Sacar el tema equivocado y aún más compadecerse del objeto de su sufrimiento inhumano fue una recuperación indecente como la de Lola. Había tomado, entre tantas víctimas desconocidas porque escondidas, el desdichado ejemplo de Alban Gervaise, médico militar, asesinado en un silencio sepulcral, al grito de «¡Alá Akhbar!» recogiendo a sus hijos de la escuela católica de Marsella. No había podido evocar el martirio oculto de Bárbara, asesinada en Saint-Étienne el 7 de abril por un OQTF argelino, porque me lo habían ocultado. Tampoco sabía que la pobre mujer se llamaba Blanc…

La diferencia de trato es, por tanto, deslumbrantemente evidente: el ángulo de la identidad sólo proviene de un silencio obtuso y obstinado cuando la víctima es francesa y blanca y su agresor no lo es. De lo contrario, los gritos agudos son de rigor. No ver en esta diferencia infernal en el tratamiento de la compasión un racismo antiblanco al menos inconsciente cuya evocación léxica hasta rasca la lengua es ceguera.

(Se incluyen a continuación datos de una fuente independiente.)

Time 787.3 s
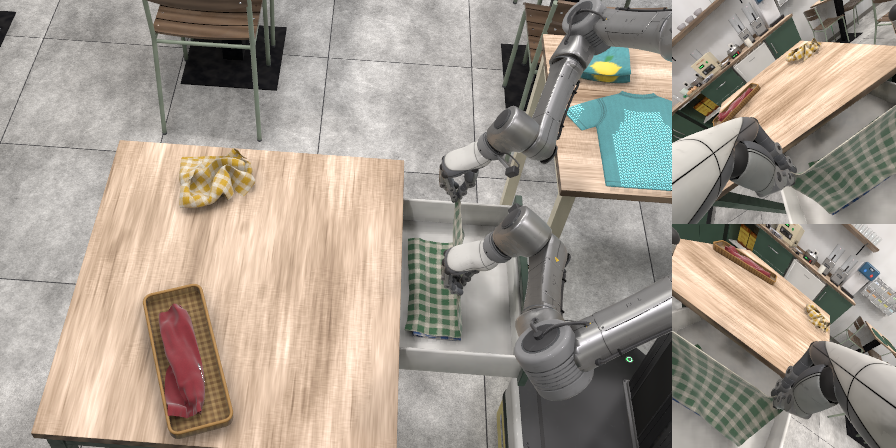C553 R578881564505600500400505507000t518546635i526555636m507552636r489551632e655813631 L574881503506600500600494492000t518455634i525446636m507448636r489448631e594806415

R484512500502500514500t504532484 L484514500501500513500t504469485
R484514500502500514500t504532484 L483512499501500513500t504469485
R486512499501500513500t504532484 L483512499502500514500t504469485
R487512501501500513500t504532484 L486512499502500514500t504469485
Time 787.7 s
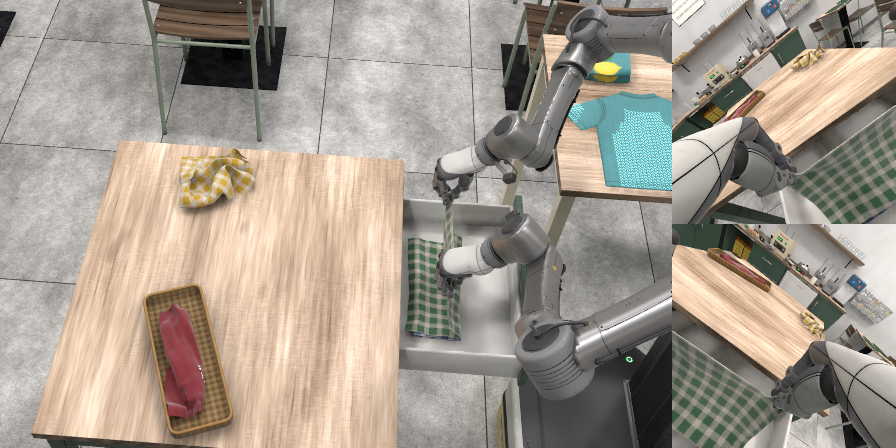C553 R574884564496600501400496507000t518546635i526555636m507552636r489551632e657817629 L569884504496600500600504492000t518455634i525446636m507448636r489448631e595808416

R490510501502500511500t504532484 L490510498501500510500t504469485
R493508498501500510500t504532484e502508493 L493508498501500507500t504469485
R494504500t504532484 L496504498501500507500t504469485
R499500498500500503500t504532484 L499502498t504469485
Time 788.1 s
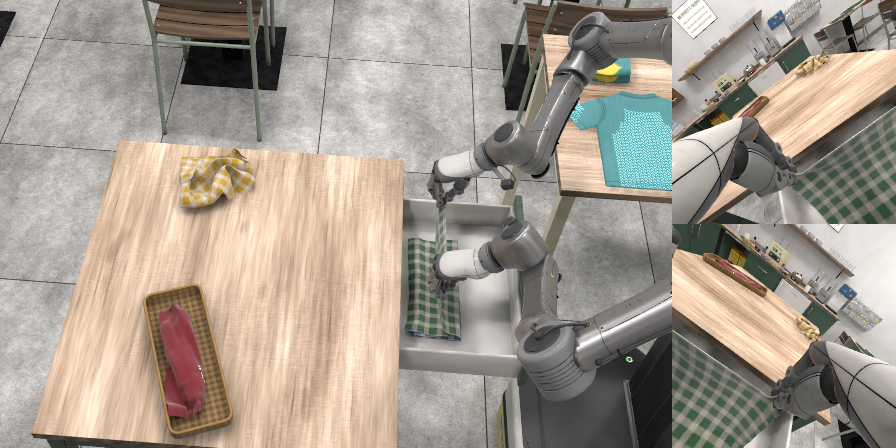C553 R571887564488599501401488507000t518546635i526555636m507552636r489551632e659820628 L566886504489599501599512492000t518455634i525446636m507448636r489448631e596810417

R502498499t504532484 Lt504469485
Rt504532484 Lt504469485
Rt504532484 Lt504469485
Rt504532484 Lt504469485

Yo bautizo a esta ceguera voluntaria Santa Negación. Porque se trata de una religión identitaria con una geometría ideológica invariable. Como todas las religiones intolerantes, está ungida de temores espantosos hacia unos y odios engañosos hacia otros. Nos quemará en la hoguera de sus inquisiciones expiatorias y de sus amenazantes prohibiciones, si no la erradicamos.